CPChem's USGC project

Nov. 14, 2016
The rain may have let up on southeast Texas since record quantities hit the region earlier this year, but heavy clouds still hang over Chevron Phillips Chemical Co. LLC's $6-billion Gulf Coast petrochemicals project currently under construction at Cedar Bayou and Old Ocean.

Matt Zborowski
Assistant Editor

The rain may have let up on southeast Texas since record quantities hit the region earlier this year, but heavy clouds still hang over Chevron Phillips Chemical Co. LLC's $6-billion Gulf Coast petrochemicals project currently under construction at Cedar Bayou and Old Ocean.

Just as OGJ was wrapping production on last week's Worldwide Construction Update, Fluor Corp.-responsible for the Gulf Coast project's engineering, procurement, and construction work in partnership with JGC Corp.-held its third-quarter earnings call, and, as expected, the massive project was the primary topic of discussion. Pertinent to project stakeholders, financial analysts, investors, and the special report itself was news that Fluor took a third-quarter impairment charge of $154 million on the project, which has been beset by weather delays and construction inefficiency.

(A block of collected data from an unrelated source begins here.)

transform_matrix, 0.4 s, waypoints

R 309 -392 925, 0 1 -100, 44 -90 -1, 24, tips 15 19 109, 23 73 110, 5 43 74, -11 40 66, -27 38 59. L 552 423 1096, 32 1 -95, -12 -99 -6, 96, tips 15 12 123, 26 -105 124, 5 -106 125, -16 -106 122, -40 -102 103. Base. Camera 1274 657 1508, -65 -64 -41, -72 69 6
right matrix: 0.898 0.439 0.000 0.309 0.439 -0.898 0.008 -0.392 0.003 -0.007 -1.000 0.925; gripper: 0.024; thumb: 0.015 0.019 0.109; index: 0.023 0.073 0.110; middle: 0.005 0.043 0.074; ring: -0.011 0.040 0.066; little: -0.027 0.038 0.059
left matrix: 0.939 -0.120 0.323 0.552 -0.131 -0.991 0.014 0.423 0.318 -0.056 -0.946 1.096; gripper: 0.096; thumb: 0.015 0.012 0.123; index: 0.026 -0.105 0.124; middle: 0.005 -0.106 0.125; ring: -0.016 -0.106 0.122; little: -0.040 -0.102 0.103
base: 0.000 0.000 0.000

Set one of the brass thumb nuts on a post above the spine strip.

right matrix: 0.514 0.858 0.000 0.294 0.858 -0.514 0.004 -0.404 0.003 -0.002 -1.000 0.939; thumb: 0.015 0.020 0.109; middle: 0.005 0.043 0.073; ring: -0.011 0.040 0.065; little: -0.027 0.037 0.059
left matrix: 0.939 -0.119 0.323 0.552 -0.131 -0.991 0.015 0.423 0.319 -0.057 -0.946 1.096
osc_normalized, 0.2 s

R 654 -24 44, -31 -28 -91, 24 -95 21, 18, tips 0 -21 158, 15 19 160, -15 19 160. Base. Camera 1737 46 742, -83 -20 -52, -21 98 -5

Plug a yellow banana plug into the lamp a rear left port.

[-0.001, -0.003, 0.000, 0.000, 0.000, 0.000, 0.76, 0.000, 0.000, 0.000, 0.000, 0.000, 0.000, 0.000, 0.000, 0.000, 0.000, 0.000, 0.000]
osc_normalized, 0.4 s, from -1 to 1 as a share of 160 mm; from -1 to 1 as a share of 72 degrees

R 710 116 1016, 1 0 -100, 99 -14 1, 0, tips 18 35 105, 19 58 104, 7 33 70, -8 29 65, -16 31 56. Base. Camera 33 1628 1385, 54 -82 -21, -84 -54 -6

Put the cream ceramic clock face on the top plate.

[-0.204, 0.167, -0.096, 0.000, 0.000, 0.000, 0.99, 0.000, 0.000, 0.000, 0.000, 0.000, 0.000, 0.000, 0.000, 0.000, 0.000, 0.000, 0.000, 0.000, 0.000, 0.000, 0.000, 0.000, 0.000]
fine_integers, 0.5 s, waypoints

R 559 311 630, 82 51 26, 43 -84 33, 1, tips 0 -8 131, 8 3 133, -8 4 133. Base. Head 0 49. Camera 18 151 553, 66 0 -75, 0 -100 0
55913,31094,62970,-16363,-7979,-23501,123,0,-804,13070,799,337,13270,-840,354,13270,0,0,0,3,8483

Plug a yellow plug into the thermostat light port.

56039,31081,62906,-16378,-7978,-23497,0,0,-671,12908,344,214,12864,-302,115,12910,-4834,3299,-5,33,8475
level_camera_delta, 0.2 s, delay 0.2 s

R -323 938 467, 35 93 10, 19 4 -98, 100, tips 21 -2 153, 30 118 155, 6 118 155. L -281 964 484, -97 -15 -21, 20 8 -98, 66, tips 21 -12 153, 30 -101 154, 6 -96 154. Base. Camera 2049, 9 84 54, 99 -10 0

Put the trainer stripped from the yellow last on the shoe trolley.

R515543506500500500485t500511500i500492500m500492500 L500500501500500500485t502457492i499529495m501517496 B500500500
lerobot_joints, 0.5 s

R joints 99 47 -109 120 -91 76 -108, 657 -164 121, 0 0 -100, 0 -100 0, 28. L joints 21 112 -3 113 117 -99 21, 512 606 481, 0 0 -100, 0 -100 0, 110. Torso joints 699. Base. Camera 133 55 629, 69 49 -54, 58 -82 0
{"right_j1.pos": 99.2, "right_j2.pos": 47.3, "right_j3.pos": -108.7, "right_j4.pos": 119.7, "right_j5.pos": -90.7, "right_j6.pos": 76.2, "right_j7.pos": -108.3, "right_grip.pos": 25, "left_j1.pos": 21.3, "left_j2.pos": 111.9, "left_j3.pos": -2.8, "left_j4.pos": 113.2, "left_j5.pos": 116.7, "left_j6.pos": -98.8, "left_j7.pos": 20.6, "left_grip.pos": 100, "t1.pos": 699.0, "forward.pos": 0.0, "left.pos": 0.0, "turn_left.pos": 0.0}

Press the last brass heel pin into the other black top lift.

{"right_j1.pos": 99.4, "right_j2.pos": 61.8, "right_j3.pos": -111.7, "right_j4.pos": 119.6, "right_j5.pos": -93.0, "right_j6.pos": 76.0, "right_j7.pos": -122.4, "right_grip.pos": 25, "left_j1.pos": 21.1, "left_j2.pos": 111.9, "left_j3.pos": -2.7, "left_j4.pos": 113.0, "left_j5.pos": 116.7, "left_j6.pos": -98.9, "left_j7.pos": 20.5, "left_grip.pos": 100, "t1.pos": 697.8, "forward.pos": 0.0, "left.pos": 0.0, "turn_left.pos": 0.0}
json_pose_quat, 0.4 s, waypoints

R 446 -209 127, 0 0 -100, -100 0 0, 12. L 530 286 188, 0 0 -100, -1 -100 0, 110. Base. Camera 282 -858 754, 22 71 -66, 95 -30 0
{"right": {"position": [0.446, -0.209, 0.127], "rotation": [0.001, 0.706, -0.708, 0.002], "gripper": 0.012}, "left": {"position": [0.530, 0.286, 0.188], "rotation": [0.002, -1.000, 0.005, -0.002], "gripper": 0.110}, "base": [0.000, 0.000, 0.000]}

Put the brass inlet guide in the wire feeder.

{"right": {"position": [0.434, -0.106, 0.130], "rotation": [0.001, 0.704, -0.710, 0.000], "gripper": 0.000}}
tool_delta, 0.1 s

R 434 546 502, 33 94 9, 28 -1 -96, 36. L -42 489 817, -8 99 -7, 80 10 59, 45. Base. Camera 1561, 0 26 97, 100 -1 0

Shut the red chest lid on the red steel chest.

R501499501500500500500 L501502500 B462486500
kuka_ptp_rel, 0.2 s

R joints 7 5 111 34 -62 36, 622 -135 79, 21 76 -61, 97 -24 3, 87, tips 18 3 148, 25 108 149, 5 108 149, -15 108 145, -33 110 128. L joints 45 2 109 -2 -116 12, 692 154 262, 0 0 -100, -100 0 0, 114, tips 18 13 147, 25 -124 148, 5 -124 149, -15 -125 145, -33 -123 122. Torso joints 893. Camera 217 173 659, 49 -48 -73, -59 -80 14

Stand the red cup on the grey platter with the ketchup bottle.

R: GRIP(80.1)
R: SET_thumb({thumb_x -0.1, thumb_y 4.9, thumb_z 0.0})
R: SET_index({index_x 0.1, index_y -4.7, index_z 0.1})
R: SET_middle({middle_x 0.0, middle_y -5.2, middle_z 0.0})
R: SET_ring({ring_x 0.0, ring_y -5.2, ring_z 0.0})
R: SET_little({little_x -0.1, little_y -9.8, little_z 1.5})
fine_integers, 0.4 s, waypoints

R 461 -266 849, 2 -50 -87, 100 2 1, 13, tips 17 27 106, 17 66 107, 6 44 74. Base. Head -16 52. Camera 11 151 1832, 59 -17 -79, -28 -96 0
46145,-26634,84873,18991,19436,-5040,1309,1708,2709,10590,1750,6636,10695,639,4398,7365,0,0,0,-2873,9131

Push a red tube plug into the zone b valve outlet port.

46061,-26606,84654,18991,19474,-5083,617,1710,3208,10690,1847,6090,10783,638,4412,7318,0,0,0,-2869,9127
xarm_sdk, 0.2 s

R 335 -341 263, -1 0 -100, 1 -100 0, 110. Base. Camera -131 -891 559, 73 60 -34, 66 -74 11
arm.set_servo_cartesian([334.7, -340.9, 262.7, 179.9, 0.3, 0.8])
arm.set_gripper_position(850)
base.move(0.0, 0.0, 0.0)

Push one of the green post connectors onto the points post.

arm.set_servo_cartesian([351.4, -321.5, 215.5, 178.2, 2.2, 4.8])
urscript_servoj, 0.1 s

"We are very disappointed in the construction progress on a fixed-price Gulf Coast project that led to a significant charge this quarter," said David Seaton, Fluor chairman and chief executive officer, in an accompanying news release. Coming into the quarter, the project had already suffered "an out-of-sequence work schedule" created by "the impact of several heavy rain events and abnormal site flooding," he noted in the Nov. 4 call.

The charge relates "to additional craft hours and indirect costs required to complete the aboveground portion of the project," with most of the issue concerning "piping productivity," Seaton said. As cited in last week's Worldwide Construction Update, regional data from Westney Consulting Group for the US Gulf Coast show a 72% increase in work hours per linear foot of pipe between 1997 and 2015.

Seaton said the ordeal "is evidence of what can happen with complex stick-built projects" when afflicted by "unusual weather conditions and other site disruptions…. And everybody that's been in this business knows, when you get out of sequence, the costs go up and that's what we've seen here."

As it stands now, "the project is scheduled to be mechanically complete in late summer-early fall of next year," Seaton said, confirming that it's now "a loss project."

A time of reflection

Seaton acknowledged Fluor "could've done a better job in terms of mitigating some of those risks earlier-but it would still have been a bad project" given the "uncontrollable events." He emphasized "these circumstances are currently not evident" on any of Fluor's other projects.

"I will mention that this project was bid prior to some of the changes that we've made and some of the innovations that we've applied in the integrated solutions model," he added. "So, when you look at where we're going, we shouldn't have these [kinds] of issues in our backlog or in the projects that we win.

"As we move into 2017, I remain concerned that this lower-for-longer mindset on the commodity prices is starting to distort the [engineering and construction] contracting market," he said. "We are now seeing customers not only expecting lower prices without addressing capital efficiencies, but also demanding contractors take on risk that is in some cases outside of the contractor's control. This along with an increased level of irrational bidding in feed pricing creates an unusual and challenging marketplace."

During Rice University's 19th Global E&C Forum held in September in Houston, Ron Corn, CPChem senior vice-president of projects and supply chain, reflected on the Gulf Coast project up to that point, saying his firm's board made it clear that "if we want to do another project like we're doing today, then we better have a better answer to the question on how to take some cost out."

Seaton said customers "that are willing to get beyond the price war and can actually look at value are looking at us very favorably. Those that cannot and don't want [to] change, if they're good key customers and the risk profile is right, and it matches with our discipline, we'll build a stick-built for them again. But they won't enjoy the benefits of some of the learnings that we've had."